Parties involved in the consolidated Pennsylvania litigation involving the drug Risperdal will convene on Sept. 16 at 2 p.m. at the Philadelphia Court of Common Pleas to discuss claims filed against Johnson & Johnson and its subsidiary, Janssen Pharmaceuticals, Inc.
According to Bernstein Liebhard LLP, a firm representing a large number of the plaintiffs, items likely to be included on the meeting's agenda will be cases that allege new-onset male breast development caused by the medication, a condition referred to as gynecomastia.
There are approximately 700 product liability cases involving Risperdal now filed in the Philadelphia Court of Common Pleas, many of which claim the need for a mastectomy, liposuction and other surgical intervention to repair the male breast growth complications was allegedly caused by use of Risperdal.
Risperdal is an antipsychotic medication approved to treat schizophrenia and bipolar disorder in adults and adolescents between the ages of 10 and 17. The drug is also cleared by the U.S. Food and Drug Administration (FDA) to treat irritability in children ages 5-to-16 years old with autistic disorder. According to research, Risperdal is also frequently prescribed off-label for symptoms associated with ADHD.
According to a study published on Aug. 6 in the Journal of Clinical Psychopharmacology, 27 out of 174 men exposed to risperidone, the active ingredient in Risperdal, developed male breasts within 60 days.
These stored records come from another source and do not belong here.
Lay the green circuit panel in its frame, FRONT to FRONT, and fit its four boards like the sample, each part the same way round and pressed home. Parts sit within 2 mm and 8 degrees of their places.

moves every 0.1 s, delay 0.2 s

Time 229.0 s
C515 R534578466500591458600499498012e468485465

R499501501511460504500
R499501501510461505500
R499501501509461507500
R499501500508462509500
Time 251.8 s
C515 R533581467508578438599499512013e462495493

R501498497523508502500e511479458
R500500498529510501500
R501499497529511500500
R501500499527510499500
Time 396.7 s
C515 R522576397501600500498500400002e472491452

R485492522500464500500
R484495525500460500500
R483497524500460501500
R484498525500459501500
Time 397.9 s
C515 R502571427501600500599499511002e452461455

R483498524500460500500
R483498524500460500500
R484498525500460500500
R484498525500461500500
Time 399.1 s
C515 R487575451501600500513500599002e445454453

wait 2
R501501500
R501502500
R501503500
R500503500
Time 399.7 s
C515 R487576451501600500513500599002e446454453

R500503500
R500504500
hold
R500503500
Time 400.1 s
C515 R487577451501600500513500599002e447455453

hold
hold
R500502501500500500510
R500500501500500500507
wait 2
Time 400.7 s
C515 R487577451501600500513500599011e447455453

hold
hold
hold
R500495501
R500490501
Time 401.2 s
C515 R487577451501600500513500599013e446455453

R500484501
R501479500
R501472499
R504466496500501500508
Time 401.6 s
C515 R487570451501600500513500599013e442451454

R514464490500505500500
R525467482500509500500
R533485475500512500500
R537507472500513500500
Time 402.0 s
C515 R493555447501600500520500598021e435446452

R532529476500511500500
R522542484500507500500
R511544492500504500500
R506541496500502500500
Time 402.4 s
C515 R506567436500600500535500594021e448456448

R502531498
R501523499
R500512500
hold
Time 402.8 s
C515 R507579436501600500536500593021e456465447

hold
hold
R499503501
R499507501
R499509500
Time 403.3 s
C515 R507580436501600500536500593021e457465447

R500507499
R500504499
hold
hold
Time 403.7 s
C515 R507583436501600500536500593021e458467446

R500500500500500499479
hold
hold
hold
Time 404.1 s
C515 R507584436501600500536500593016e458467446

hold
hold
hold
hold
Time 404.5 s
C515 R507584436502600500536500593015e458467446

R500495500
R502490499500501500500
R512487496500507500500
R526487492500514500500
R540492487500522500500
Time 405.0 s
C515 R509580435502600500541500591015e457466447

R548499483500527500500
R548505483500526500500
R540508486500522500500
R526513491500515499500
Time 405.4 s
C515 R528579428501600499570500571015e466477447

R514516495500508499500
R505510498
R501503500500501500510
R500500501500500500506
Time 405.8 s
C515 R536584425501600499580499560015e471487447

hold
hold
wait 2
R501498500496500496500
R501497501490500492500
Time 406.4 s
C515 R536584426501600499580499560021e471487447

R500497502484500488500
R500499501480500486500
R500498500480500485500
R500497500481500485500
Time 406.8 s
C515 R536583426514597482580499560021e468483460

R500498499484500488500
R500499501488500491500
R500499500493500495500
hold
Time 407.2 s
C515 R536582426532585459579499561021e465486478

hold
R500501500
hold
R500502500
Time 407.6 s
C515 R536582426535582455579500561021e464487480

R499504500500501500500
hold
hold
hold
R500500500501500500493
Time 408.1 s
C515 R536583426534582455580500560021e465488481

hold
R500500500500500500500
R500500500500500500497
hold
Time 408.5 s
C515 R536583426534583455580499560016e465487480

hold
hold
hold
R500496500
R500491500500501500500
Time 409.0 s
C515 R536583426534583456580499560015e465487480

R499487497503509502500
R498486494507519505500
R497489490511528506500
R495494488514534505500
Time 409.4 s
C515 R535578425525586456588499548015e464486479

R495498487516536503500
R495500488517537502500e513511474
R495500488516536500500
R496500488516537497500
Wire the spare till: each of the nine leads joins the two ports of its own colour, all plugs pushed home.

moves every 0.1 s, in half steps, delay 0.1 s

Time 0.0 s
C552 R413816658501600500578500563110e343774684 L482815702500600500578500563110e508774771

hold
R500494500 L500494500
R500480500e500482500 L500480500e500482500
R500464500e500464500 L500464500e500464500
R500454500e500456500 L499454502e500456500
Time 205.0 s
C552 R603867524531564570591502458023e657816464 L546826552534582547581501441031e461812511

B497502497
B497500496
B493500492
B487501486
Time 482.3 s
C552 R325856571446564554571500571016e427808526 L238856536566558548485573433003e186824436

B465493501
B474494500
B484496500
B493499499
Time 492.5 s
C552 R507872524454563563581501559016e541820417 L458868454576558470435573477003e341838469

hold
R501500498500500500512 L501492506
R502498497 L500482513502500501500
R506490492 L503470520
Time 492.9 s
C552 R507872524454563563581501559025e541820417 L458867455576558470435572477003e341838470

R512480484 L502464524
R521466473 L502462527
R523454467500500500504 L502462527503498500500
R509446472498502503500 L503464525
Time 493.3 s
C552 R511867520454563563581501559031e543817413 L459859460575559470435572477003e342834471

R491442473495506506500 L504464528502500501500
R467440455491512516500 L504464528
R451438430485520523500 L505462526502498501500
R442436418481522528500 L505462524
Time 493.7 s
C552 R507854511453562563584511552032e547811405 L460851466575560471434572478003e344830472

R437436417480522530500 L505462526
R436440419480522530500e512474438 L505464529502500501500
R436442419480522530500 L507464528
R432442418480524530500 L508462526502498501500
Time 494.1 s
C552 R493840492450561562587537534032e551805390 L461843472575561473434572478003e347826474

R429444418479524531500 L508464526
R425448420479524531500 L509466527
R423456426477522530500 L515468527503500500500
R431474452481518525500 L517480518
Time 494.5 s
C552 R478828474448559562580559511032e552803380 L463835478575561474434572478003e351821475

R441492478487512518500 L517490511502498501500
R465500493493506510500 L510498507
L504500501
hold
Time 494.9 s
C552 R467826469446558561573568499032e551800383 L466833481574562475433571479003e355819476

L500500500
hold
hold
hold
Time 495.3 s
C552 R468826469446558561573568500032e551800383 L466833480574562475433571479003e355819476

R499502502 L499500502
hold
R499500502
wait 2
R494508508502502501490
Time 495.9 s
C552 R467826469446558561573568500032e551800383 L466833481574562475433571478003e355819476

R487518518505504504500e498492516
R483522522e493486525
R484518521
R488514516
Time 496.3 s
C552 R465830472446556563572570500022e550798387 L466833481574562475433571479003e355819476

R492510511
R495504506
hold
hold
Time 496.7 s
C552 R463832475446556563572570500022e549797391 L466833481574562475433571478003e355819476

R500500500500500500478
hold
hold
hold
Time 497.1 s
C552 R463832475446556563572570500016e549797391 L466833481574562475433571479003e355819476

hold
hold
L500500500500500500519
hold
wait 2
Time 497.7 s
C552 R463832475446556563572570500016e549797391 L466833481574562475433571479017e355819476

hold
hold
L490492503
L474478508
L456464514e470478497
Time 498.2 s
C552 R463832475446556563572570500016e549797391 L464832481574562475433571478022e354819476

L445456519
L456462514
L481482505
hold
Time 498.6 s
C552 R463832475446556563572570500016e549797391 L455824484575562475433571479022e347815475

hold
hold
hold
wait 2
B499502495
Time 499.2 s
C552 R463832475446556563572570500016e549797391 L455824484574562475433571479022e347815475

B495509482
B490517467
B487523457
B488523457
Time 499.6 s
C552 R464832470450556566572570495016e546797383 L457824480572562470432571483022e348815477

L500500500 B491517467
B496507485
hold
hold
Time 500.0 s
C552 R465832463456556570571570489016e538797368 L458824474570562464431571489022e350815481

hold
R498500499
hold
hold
The research was led by scientists from the University of British Columbia and involved health records of more than 82,000 men from 2001 to 2011. The men were aged between 40 and 85 years old.
The Risperdal lawsuits filed in the Philadelphia Court of Common Pleas claim that Johnson & Johnson and Janssen failed to adequately warn men and their doctors about the risk for gynecomastia and other side effects. The companies have also been accused of marketing the drug for off-label uses.
In November 2013, Johnson & Johnson agreed to a $2.5 million settlement with the U.S. Department of Justice involving claims that Risperdal and several other medications were promoted for uses not approved by the FDA.
In the case for Risperdal, this may involve promotion of the drug's marketing in children before it was cleared for pediatric uses in 2006. The federal government also accused Johnson & Johnson and Janssen of withholding information about Risperdal's side effects, which may include its association with gynecomastia.